Serena Saeed-Winn: [00:42:23] I keep the classes pretty small because I think it’s really important for people to meet and be able to ask questions. And the workshop is a one day workshop, so it’s just like a one day and you get, you know, postpartum prep, infant care and infant CPR. I think it’s an amazing class. I mean, I teach it, so obviously I think it’s amazing, but I really designed it.

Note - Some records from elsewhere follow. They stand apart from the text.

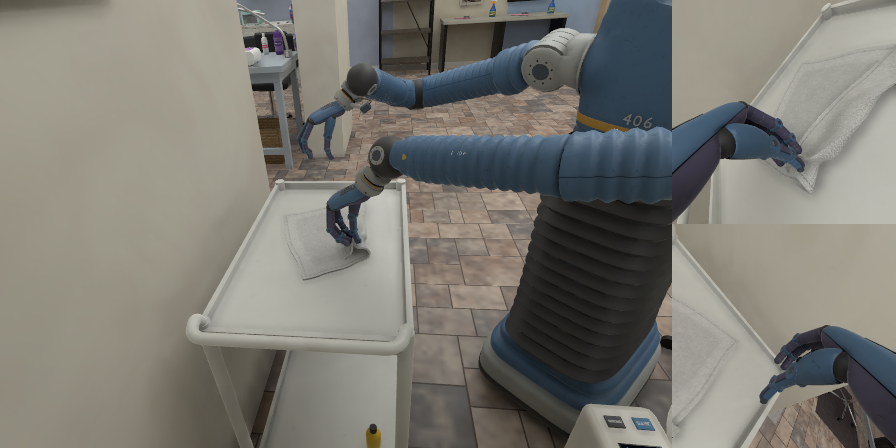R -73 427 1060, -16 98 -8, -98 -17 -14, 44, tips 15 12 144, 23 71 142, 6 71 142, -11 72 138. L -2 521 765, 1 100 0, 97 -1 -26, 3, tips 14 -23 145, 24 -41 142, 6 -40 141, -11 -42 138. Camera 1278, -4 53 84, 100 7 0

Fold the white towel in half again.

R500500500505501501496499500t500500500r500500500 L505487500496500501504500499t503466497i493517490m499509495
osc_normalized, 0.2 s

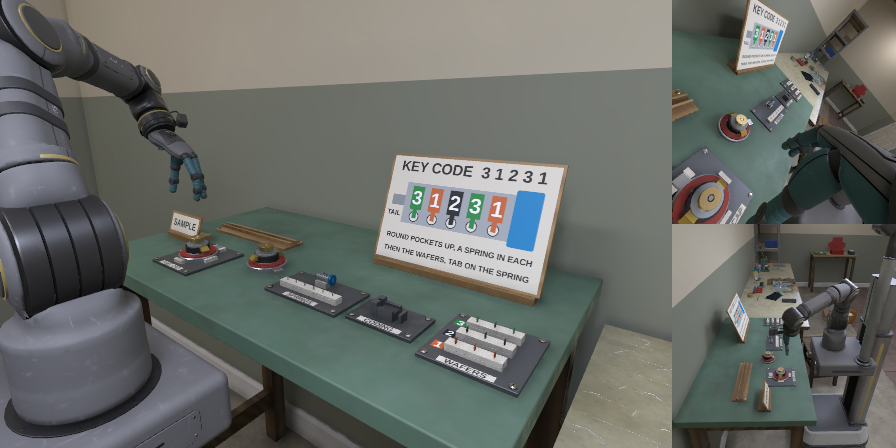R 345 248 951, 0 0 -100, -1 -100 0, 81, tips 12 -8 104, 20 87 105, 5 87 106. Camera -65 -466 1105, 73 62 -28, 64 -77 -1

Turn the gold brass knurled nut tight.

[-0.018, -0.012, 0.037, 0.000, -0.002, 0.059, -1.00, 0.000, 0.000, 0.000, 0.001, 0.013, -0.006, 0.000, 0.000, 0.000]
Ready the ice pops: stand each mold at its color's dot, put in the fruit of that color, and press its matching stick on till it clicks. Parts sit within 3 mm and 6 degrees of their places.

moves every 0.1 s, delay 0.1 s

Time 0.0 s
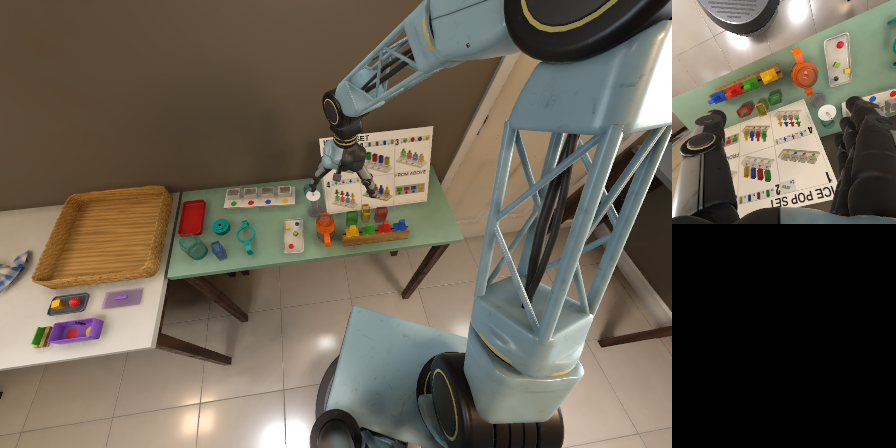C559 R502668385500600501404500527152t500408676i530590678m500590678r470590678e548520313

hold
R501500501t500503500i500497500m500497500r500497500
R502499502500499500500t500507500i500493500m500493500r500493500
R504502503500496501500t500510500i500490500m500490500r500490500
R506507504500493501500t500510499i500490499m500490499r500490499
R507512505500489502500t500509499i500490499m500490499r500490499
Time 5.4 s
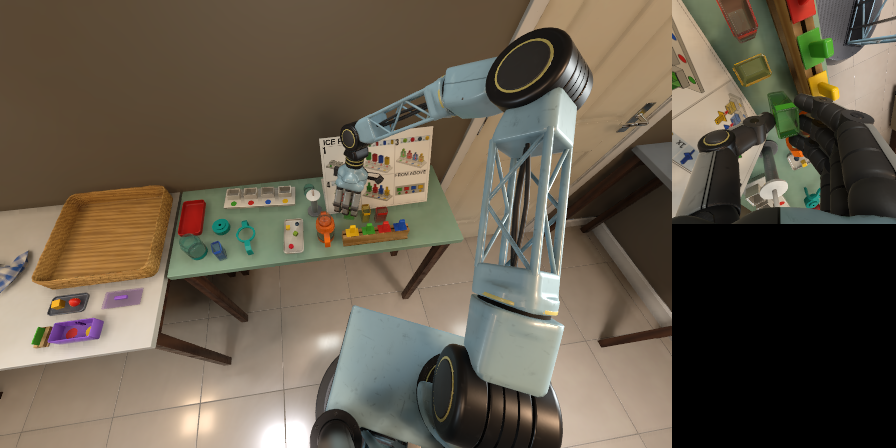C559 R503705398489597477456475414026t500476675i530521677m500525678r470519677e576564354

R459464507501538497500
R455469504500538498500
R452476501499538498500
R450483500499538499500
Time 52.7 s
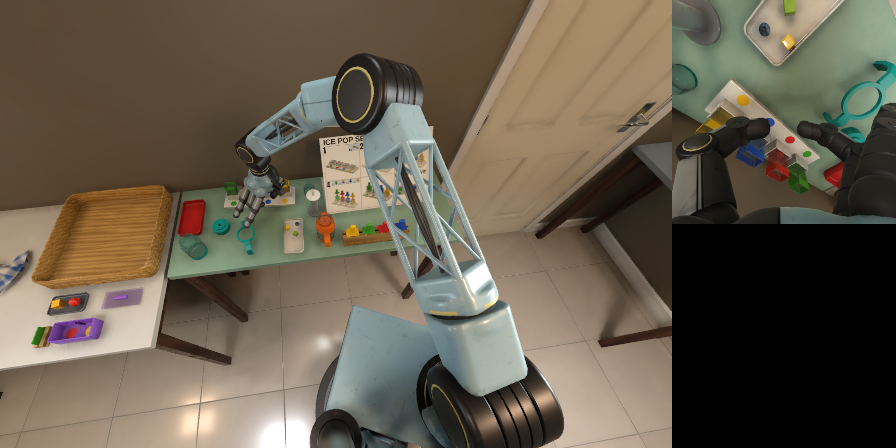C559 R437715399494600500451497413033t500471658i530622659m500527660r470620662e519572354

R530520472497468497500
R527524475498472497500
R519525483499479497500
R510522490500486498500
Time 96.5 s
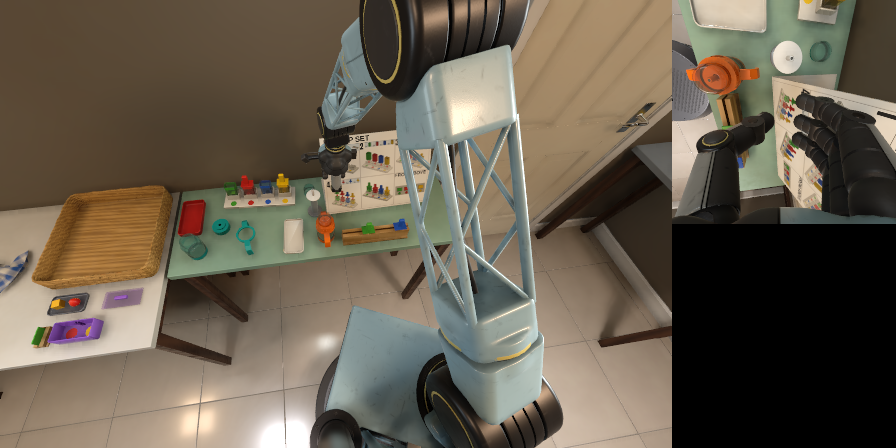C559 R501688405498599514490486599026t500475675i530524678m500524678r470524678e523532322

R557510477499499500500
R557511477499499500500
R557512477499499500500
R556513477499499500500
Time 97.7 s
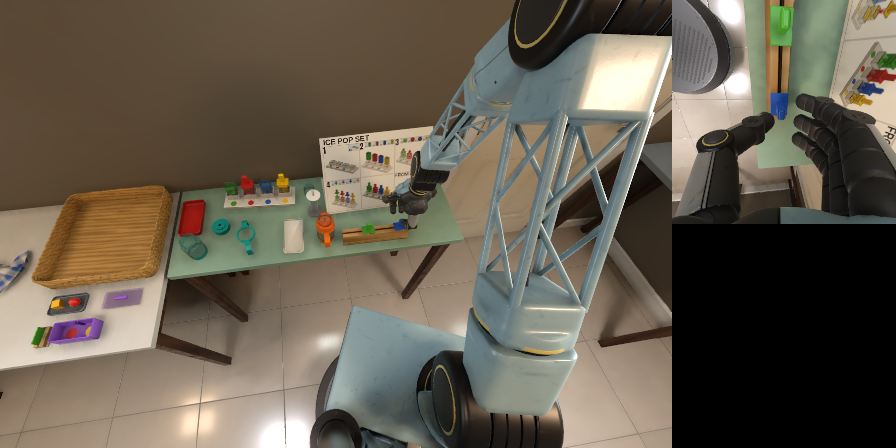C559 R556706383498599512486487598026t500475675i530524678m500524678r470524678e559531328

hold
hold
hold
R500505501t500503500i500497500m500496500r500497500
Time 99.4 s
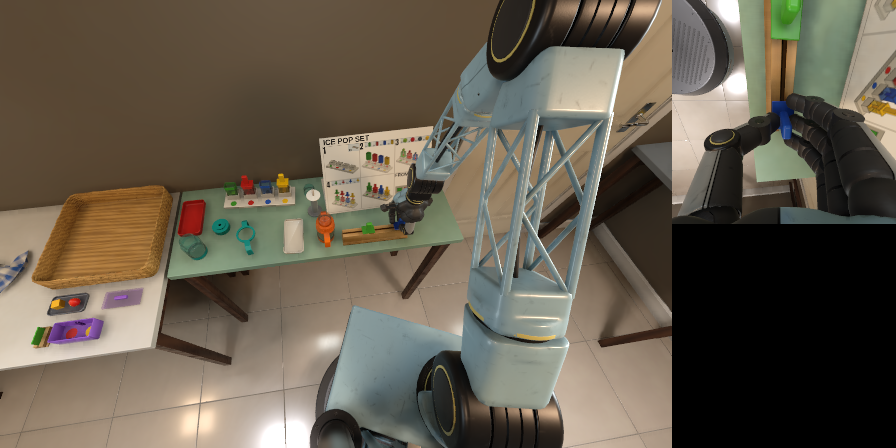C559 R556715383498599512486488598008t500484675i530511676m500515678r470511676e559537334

[00:42:47] Everyone who teaches is also a parent, so they’ve all kind of like walked through the fire as well. But it’s it’s so crazy how many people just come for the infant CPR and then they’re like, that’s all I need to learn. But I guess I’ll just stay for this other stuff too. And then they leave being like, I had no idea there were so many things that could help me in the postpartum period. I feel so grateful for this. We do relationships. We talk about your body healing, things that can be really helpful and really simple things that you can do to optimize healing in that time.
Sarah Trott: [00:43:26] And then on your website, you do have online recommendations, tip sheets, all that good stuff. It’s https://www.thekazproject.com/. We’ll also post that on our website so you can easily find it and link to it just directly off the article for this episode. And then last but not least, if someone wants to hear more about the KAZ Project, do you want to give a little bit of an overview of the KAZ Project?
Serena Saeed-Winn: [00:43:49] Yeah, totally. So the KAZ Project really was designed to support families during that postpartum period by providing actual care. So midwifery care, which I outlined I think pretty clearly before lactation consulting and these workshops, we also have new parents groups that will start back up again in the fall, which is a really lovely place to connect. And really the idea is to create a community, but also to provide actual care for people and fill in a gap that is existing right now in in this space.
Sarah Trott: [00:44:25] Amazing. Serena, thank you so much for being back on our program.
Serena Saeed-Winn: [00:44:28] Yeah, thanks for having me. Really appreciate it.
Sarah Trott: [00:44:31] Yeah, I love the work that you’re doing. I’m so excited about your program and your workshops and the support that you’re giving to new families. And my wish would be that everyone could get care from you or that level of care, as we said. Wouldn’t it be lovely if that was just the standard?
Serena Saeed-Winn: [00:44:48] I mean, that’s the dream, right? you know, as much prenatal care as you get, you should have that much postpartum care. That’s the dream. That’s the goal. We’re moving towards it at some point.
The content provided in this article(s) is provided for informational purposes only and does not constitute medical or other professional advice. Neither Sarah Trott nor Buckeye Media LLC (DBA Fourth Trimester) are liable for claims arising from the use of or reliance on information contained in this article.